Leloir amaba a los músicos de jazz y a los poetas de la chansonfrancesa. Sus fotografías son la manifestación de ese amor
Por el estudio, inquieto, igual de joven, con el pelo muy corto, con 26 años, delgado y nervioso como uno de los músicos, rondaba un fotógrafo, Jean Pierre Leloir, que hizo la crónica visual de aquellas dos sesiones. Leloir amaba a los músicos de jazz y a los poetas de la chanson francesa. Sus fotografías son la manifestación de ese amor. Retratan a los músicos mientras actúan en el escenario, en la cercanía estrecha de los clubes, en los interiores siempre desastrados de los teatros y los camerinos; y también en la intimidad, en el desahogo después de la actuación, en la provisionalidad de las habitaciones de hotel, a la plena luz del día en la que esos habitantes de una nocturnidad laboral parecen siempre un poco perdidos y desamparados, mostrando en esa claridad excesiva lo que la penumbra disimula o incluso embellece, la ropa gastada, la fatiga de los viajes incesantes y las giras demasiado largas. Algunos de los mejores retratos de Billie Holiday los tomó Jean Pierre Leloir.

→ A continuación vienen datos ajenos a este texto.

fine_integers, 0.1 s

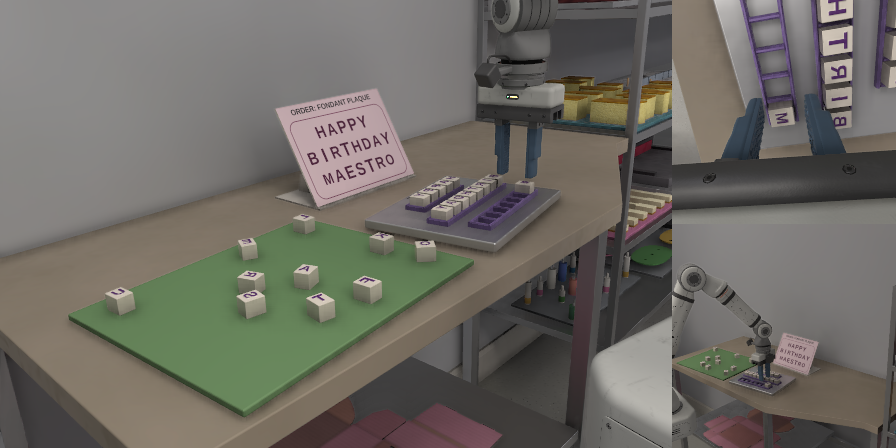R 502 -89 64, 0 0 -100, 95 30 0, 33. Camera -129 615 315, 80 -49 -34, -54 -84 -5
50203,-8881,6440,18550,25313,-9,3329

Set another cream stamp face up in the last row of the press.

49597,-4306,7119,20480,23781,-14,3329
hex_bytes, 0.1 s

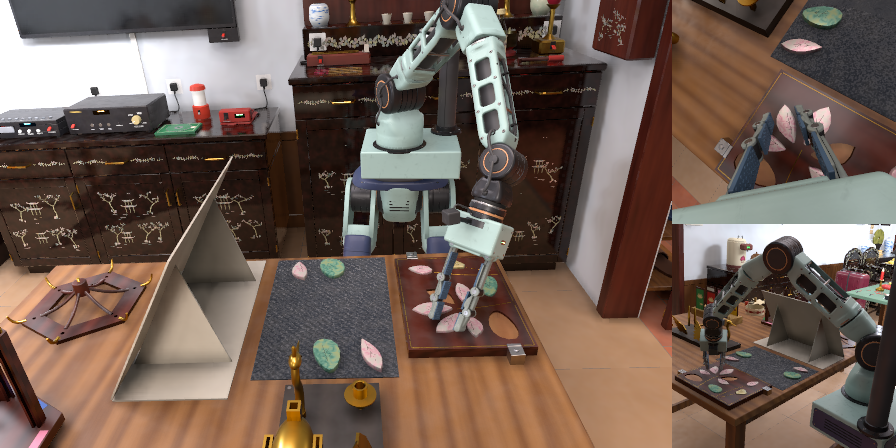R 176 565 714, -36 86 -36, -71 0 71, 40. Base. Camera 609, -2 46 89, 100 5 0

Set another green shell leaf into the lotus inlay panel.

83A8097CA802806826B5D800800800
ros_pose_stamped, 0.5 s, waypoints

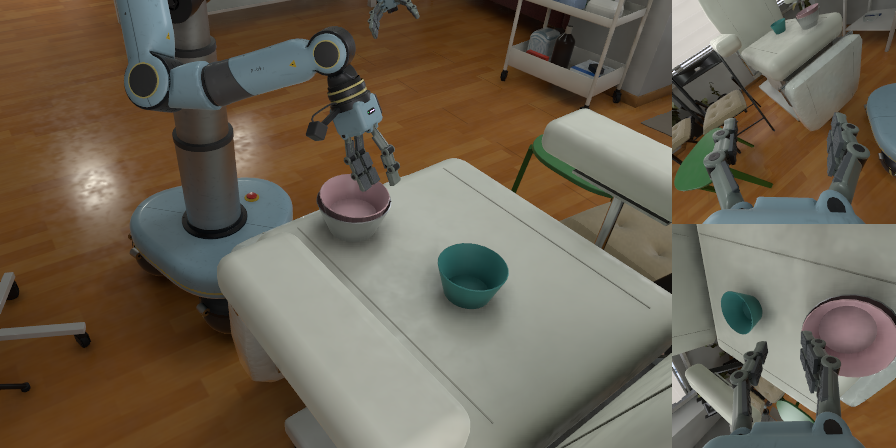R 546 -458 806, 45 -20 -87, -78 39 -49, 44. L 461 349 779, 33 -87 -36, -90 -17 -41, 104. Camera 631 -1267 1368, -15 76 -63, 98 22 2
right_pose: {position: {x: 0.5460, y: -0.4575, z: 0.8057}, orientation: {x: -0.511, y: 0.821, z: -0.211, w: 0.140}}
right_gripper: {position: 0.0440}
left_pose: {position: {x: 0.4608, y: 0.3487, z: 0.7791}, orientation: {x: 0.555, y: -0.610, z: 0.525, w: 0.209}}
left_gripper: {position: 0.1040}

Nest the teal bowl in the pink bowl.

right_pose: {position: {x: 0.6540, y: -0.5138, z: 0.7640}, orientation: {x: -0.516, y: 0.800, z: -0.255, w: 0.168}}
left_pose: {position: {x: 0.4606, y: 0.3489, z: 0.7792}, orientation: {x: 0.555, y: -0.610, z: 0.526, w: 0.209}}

La vemos a ella y vemos la adoración juvenil, entre erótica y musical, del aficionado que ve en persona a la figura legendaria. Leloir retrata a Billie Holiday en su esplendor carnal y en su elegancia herida: el escote, la ropa muy ceñida, la gardenia lujuriante en el pelo, el brillo en los ojos, las manchas oscuras en los brazos de yonqui.

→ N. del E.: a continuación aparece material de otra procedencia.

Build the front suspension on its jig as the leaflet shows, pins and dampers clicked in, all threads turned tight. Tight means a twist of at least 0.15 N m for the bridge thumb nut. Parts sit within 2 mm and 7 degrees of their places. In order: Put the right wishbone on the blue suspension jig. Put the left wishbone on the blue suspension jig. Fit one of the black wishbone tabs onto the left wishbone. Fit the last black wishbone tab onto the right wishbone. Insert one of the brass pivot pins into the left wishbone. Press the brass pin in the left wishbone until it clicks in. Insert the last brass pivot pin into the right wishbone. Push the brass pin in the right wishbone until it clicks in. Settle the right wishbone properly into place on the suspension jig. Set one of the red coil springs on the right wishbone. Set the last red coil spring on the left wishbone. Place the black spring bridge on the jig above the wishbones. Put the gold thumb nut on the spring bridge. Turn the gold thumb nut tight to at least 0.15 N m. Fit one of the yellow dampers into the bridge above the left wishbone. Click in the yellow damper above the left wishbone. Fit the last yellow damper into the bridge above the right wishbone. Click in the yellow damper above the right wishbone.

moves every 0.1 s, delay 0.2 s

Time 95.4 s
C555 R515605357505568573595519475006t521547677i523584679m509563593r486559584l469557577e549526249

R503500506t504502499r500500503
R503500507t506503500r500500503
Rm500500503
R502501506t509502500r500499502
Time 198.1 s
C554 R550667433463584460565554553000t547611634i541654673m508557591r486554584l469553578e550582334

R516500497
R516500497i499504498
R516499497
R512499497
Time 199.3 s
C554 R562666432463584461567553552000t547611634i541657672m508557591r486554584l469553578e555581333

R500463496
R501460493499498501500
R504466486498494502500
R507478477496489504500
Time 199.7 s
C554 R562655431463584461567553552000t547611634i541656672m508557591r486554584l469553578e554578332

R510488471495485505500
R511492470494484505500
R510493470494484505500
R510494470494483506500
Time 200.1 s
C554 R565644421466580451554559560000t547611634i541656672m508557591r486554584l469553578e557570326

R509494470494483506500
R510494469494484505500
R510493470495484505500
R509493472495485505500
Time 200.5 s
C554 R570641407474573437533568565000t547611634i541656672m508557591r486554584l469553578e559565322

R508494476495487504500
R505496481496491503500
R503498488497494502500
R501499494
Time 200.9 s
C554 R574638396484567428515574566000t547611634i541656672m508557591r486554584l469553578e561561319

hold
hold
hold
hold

Era una edad de oro de la música. Era como si Cervantes y Joyce, como si Velázquez y Manet fueran contemporáneos. En las fotos de Jean Pierre Leloir están los maestros de la generación fundadora del jazz y los de la vanguardia arrebatada de los primeros años sesenta. En París tocaban, en plenitud de facultades, Sidney Bechet y Louis Armstrong, y en un club cercano, la misma noche, podía estar tocando Ornette Coleman. En 1957 faltaban dos años para que Miles Davis completara la obra más celebrada de todas las suyas, Kind of Blue, pero la banda sonora de Ascenseur pour l’échafaud, con su compresión expresiva y su ligereza improvisada como de garabatos de pintura zen, se vuelve más original según van pasando los años. El tiempo le ha agregado una juventud tan perenne como la de la cara de Jeanne Moreau contemplada con atención de amante por la cámara de Louis Malle.

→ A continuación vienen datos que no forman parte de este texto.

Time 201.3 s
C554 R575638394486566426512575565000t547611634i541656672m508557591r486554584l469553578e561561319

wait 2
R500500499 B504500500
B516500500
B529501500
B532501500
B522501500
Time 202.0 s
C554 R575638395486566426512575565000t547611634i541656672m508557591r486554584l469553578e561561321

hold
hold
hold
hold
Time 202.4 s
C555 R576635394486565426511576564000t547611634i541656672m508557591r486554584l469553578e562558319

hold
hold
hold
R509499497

Un libro y un disco me devuelven ahora como si fuera nueva esa música que nunca he dejado de escuchar. Dos coleccionistas y aficionados españoles, Gerardo Cañellas y Jordi Soley, han editado espléndidamente una selección de los retratos de Jean Pierre Leloir —el libro se titula Jazz Images— y han emprendido la publicación de 60 elepés con las portadas originales del fotógrafo.El libro y los elepés tienen idéntico formato. En ese tamaño generoso, las fotos, el diseño gráfico, los textos muestran toda su belleza. Pero no se trata de un adorno ni de un lujo superfluo para fetichistas o nostálgicos. Tener el disco entre las manos y notar su peso, sacarlo de la funda, ya concentra de antemano la atención y la predispone para la escucha. La música no solo llega por los oídos, igual que la pintura no llega solo por los ojos. El cuerpo entero actúa y responde a la obra de arte, visual o sonora. En un buen equipo de música, con un plato de cualidad¿calidad? adecuada, la música inunda físicamente el espacio con una inmediatez de presencia verdadera, con una precisión que alude al tacto tanto como al oído. Las escobillas corren como un escalofrío por la nuca. La pulsación del contrabajo retumba en los latidos del corazón. El cuarto donde escuchas es ese estudio de París en diciembre de 1957. El disco atrapa una dimensión del tiempo que es simultánea pero no idéntica a la que preservó la cámara inquieta de Jean Pierre Leloir.